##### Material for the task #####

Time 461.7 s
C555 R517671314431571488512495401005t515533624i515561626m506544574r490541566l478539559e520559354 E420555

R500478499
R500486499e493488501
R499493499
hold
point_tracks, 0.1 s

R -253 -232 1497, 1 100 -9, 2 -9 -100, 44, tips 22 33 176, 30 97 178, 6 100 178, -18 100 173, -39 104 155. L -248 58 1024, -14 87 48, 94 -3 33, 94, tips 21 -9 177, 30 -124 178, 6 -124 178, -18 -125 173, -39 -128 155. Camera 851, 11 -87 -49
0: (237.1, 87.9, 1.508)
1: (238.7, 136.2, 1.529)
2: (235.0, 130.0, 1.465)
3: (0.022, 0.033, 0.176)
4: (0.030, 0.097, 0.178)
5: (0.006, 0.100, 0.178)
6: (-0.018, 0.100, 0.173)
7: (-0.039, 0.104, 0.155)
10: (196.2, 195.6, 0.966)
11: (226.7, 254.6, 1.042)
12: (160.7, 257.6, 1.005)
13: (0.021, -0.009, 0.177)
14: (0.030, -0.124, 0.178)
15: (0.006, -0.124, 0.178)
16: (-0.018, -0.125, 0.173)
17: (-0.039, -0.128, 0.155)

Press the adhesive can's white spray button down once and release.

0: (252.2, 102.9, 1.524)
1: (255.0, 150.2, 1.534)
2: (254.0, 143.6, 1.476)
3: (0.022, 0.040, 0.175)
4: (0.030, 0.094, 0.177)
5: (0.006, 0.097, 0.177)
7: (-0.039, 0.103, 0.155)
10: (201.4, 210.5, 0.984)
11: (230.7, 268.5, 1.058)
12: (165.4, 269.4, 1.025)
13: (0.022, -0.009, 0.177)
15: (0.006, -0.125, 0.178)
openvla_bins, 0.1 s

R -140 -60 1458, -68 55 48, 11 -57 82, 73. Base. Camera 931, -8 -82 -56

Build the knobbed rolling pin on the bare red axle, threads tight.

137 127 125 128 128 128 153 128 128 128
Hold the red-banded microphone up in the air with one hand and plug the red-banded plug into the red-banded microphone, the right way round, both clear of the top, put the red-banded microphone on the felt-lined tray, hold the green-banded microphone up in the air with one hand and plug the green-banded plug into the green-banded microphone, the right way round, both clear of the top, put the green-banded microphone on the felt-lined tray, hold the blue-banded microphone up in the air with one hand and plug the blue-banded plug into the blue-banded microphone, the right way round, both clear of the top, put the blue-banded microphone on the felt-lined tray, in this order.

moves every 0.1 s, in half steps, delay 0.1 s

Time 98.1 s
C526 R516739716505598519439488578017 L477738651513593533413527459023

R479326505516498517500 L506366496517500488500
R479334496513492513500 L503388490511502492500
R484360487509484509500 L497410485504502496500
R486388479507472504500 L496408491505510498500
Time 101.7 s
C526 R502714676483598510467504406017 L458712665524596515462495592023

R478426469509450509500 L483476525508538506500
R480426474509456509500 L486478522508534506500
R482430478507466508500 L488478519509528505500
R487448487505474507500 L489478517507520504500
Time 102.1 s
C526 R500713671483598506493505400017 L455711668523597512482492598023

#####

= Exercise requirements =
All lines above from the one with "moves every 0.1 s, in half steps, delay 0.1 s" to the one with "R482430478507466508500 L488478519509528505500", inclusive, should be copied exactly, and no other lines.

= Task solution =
moves every 0.1 s, in half steps, delay 0.1 s

Time 98.1 s
C526 R516739716505598519439488578017 L477738651513593533413527459023

R479326505516498517500 L506366496517500488500
R479334496513492513500 L503388490511502492500
R484360487509484509500 L497410485504502496500
R486388479507472504500 L496408491505510498500
Time 101.7 s
C526 R502714676483598510467504406017 L458712665524596515462495592023

R478426469509450509500 L483476525508538506500
R480426474509456509500 L486478522508534506500
R482430478507466508500 L488478519509528505500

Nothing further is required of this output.